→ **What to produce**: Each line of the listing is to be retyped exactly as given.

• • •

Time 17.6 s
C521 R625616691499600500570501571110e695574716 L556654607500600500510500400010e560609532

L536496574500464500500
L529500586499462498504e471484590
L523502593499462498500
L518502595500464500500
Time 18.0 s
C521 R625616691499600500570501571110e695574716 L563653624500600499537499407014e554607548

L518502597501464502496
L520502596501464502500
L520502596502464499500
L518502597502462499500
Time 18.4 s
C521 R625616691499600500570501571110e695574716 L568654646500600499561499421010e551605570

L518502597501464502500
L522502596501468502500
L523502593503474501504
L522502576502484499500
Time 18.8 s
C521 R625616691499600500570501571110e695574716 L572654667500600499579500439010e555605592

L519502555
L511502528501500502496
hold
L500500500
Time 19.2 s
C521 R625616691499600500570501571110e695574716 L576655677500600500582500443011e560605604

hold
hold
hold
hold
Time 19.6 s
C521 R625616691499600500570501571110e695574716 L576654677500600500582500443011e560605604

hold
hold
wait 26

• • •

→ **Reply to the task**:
Time 17.6 s
C521 R625616691499600500570501571110e695574716 L556654607500600500510500400010e560609532

L536496574500464500500
L529500586499462498504e471484590
L523502593499462498500
L518502595500464500500
Time 18.0 s
C521 R625616691499600500570501571110e695574716 L563653624500600499537499407014e554607548

L518502597501464502496
L520502596501464502500
L520502596502464499500
L518502597502462499500
Time 18.4 s
C521 R625616691499600500570501571110e695574716 L568654646500600499561499421010e551605570

L518502597501464502500
L522502596501468502500
L523502593503474501504
L522502576502484499500
Time 18.8 s
C521 R625616691499600500570501571110e695574716 L572654667500600499579500439010e555605592

L519502555
L511502528501500502496
hold
L500500500
Time 19.2 s
C521 R625616691499600500570501571110e695574716 L576655677500600500582500443011e560605604

hold
hold
hold
hold
Time 19.6 s
C521 R625616691499600500570501571110e695574716 L576654677500600500582500443011e560605604

hold
hold
wait 26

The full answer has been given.